Merge pull request #80 from mgermain/failed_command_management

MarcCote · MarcCote · commit 3f82d39b3f77 · 2015-03-04T11:22:47.000-05:00
Failed command management
diff --git a/scripts/smart_dispatch.py b/scripts/smart_dispatch.py
@@ -3,8 +3,10 @@
 
 import os
 import argparse
+import time as t
 import numpy as np
 from subprocess import check_output
+from textwrap import dedent
 
 from smartdispatch.command_manager import CommandManager
 
@@ -59,6 +61,24 @@ def main():
         if args.mode == "launch":
             command_manager.set_commands_to_run(commands)
         else:
+            # Verifying if there is are failed commands
+            failed_commands = command_manager.get_failed_commands()
+            if len(failed_commands) > 0:
+                FAILED_COMMAND_MESSAGE = dedent("""\
+                {nb_failed} command(s) are in a failed state.

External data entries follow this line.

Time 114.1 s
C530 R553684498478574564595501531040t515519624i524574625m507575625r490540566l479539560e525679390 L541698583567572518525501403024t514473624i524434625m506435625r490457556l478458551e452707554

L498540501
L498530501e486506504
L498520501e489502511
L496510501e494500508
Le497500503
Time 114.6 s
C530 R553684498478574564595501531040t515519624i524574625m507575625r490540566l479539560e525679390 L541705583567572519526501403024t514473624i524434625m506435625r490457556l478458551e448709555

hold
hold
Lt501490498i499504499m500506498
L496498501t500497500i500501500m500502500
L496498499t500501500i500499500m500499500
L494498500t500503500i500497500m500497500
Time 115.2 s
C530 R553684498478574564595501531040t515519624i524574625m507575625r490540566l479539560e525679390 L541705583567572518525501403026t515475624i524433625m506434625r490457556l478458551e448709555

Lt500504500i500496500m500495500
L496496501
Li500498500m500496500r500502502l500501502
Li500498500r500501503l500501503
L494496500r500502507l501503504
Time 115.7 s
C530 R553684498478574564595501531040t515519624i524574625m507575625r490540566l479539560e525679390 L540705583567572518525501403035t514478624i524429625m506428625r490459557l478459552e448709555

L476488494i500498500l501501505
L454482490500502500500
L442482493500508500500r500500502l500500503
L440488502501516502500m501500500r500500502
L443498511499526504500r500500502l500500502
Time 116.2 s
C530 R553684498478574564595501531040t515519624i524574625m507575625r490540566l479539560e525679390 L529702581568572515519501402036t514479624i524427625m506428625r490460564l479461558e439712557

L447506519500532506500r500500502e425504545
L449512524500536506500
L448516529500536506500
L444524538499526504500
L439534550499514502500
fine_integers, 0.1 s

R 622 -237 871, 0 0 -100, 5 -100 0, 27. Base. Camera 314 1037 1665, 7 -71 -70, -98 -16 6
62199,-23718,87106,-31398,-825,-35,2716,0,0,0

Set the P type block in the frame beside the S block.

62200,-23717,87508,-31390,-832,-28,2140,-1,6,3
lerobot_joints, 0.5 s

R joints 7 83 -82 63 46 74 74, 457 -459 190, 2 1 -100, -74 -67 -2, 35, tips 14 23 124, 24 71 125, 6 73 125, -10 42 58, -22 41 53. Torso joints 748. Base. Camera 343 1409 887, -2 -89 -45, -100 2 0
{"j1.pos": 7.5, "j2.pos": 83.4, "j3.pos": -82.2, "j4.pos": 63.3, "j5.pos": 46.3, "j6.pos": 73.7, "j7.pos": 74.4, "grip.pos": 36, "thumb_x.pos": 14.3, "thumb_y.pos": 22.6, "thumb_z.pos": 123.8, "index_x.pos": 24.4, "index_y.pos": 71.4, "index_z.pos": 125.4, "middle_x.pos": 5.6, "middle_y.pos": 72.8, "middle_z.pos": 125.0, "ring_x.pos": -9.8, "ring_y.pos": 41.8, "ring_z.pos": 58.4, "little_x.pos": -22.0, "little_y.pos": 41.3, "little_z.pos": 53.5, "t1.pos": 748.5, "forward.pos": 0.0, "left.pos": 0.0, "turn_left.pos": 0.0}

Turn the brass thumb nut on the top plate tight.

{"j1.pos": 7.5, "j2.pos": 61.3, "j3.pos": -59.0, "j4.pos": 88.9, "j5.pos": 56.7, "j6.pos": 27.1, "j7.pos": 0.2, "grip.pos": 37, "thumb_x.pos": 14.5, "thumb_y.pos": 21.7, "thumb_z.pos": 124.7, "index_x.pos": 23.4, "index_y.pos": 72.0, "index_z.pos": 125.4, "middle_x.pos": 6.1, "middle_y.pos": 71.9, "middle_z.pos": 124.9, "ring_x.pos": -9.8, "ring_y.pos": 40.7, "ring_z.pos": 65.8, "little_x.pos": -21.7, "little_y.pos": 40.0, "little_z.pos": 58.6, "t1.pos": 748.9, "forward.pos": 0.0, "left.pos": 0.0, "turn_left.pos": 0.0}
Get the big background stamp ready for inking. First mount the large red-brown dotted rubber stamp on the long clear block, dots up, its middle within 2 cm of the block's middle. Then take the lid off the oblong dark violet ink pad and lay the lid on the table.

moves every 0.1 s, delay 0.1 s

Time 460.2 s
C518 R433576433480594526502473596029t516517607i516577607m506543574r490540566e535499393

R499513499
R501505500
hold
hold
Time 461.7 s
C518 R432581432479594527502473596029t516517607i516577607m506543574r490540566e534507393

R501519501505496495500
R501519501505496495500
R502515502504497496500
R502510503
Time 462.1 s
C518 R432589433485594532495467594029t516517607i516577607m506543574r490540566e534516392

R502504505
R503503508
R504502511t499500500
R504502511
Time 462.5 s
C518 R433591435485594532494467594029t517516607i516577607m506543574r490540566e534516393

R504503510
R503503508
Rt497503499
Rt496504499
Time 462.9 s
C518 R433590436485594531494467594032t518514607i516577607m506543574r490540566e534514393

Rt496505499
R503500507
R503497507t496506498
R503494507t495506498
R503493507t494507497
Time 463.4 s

They won't be resumed.
+                Failed commands:
+                {failed_commands}
+                The actual errors can be found in the log folder under:
+                {failed_commands_err_file}""")
+                utils.print_boxed(FAILED_COMMAND_MESSAGE.format(
+                    nb_failed=len(failed_commands),
+                    failed_commands=''.join(failed_commands),
+                    failed_commands_err_file='\n'.join([utils.generate_uid_from_string(c[:-1])+'.err' for c in failed_commands])
+                ))
+
+                if not utils.yes_no_prompt("Do you want to continue?", 'n'):
+                    exit()
+
             command_manager.reset_running_commands()
             nb_commands = command_manager.get_nb_commands_to_run()
 
@@ -88,16 +108,17 @@ def main():
 
     # Launch the jobs
     print "## {nb_commands} command(s) will be executed in {nb_jobs} job(s) ##".format(nb_commands=nb_commands, nb_jobs=len(pbs_filenames))
-    print "Batch UID:\n {batch_uid}".format(batch_uid=jobname)
+    print "Batch UID:\n{batch_uid}".format(batch_uid=jobname)
     if not args.doNotLaunch:
         jobs_id = []
         for pbs_filename in pbs_filenames:
             qsub_output = check_output('{launcher} {pbs_filename}'.format(launcher=LAUNCHER if args.launcher is None else args.launcher, pbs_filename=pbs_filename), shell=True)
-            jobs_id += [qsub_output.rstrip()]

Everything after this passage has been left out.